Mace went on to say the other issue she wants to hear the GOP candidates address is what they intend to do to stem the flow of fentanyl coming across the border of the U.S. and Mexico.

“What does border control look like? What does border security look like? How is the Republican president going to work with Democrats on this? I mean, Democrats want DACA, we want a wall. So how will it work during their administration?

“Are we going to address the visa system? In my district, we rely significantly on the H2B visa program, and in other parts of the state, which are more farming and Ag dependent, we rely on H1B visas. So how are we going to address the visa crisis? Because we don’t have enough people for the jobs that we have to fulfill the tourism supply chain. We have great demands for tourism, food and beverage, and hospitality jobs, but we don’t have the people to fill those jobs. So the visa issue has to be addressed. 

“So in terms of what I’m looking for, those are the top three issues that I would like to see addressed,” she said.

As for what will happen in Washington once Congress returns to work on Sept. 12, Mace said, “a lot of spending fights will be happening” and she put the odds of a partial government shutdown at “about 50/50.”

“I warned people months ago when we did the debt ceiling bill that it wasn’t all that it was cracked up to be,” she said. 

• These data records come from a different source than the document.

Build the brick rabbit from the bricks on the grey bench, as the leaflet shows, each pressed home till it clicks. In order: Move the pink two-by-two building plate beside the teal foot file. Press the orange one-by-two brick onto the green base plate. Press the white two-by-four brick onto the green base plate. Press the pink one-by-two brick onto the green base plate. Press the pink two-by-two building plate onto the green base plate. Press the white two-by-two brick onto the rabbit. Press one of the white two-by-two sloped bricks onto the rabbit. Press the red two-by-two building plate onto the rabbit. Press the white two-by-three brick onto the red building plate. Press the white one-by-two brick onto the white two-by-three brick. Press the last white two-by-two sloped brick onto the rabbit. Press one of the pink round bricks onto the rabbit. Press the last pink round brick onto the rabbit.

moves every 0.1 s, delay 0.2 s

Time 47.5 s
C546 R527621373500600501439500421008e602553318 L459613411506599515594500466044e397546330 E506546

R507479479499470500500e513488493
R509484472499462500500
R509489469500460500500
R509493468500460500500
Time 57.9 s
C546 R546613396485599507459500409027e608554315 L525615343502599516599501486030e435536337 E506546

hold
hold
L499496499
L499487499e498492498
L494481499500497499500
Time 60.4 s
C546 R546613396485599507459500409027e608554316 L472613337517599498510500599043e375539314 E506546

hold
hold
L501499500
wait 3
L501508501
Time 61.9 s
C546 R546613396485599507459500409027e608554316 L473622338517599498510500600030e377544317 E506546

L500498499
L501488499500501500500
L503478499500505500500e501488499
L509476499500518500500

“And I think once we get back, we’re going to see some members who feel they were made promises that weren’t kept, and there will be others who will have to acknowledge they didn’t understand what the debt ceiling bill was and how we really didn’t need to change the structure of our debt.

“We didn’t reduce the debt with the debt ceiling bill. We didn’t reduce our deficit. We’re actually adding $20 trillion of debt over the next 10 years. And this is a problem that was started and has been continued by Republicans and Democrats alike.”

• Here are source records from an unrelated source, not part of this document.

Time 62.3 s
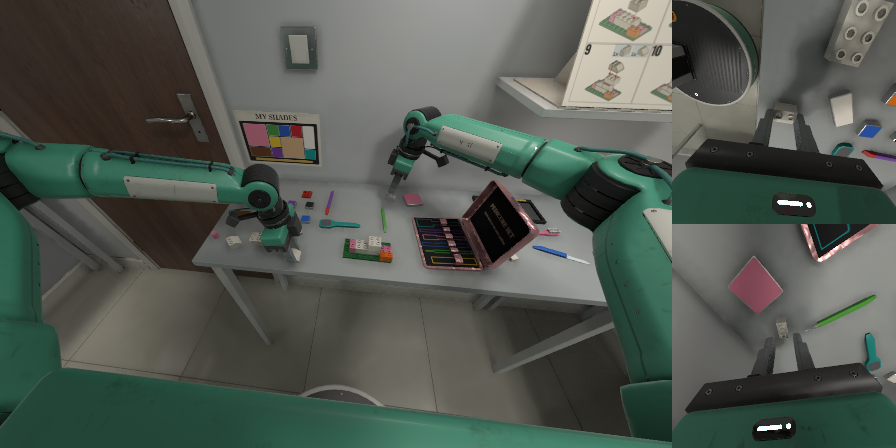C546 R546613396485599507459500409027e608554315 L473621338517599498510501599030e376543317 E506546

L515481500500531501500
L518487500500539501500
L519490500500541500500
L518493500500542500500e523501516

Mace predicted that there will be fierce fights over spending as each of the appropriation bills come through the pipeline and, “I think you’re going to see the abortion issue conflated as spending because people want to show their constituents back home how conservative they are — even when abortion-related measures actually have nothing to do with the bill.

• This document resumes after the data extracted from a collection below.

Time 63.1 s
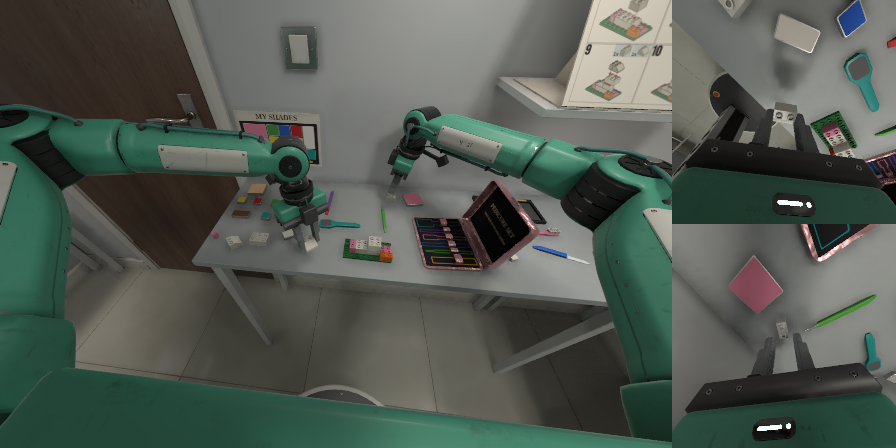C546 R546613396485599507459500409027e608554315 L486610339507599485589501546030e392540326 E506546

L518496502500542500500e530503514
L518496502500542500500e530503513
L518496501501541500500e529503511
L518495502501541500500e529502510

“There’ll be some of those shenanigans that are played. I just want to have some fiscal sanity and fiscal responsibility,” Mace said. “And I blame both sides for the predicament that we’re in. I blame both sides for obfuscating and sometimes denying the real financial dire straits that we’re in right now. And so you’ll see me vote accordingly. 

“I do not like waste, I do not. You know, we’re gonna have a bunch of supplementals come through. And in fact, we’re talking about another supplemental for Ukraine spending, when we haven’t even seen where all the money has gone so far,” she continued.

“And we have people screaming back here in the district, ‘Why are we sending more aid to Ukraine, when we haven’t done enough for Hawaii?’ So you’re gonna see a bit of that debate come up. And if Republicans want to move forward on spending, they’re going to have to do it in a bipartisan way, because they will not get full support of the conference or of Republicans. Those are some of the big things that are going to happen when we get back. And like I said, I think there’s a real risk to having a government shutdown when we return.”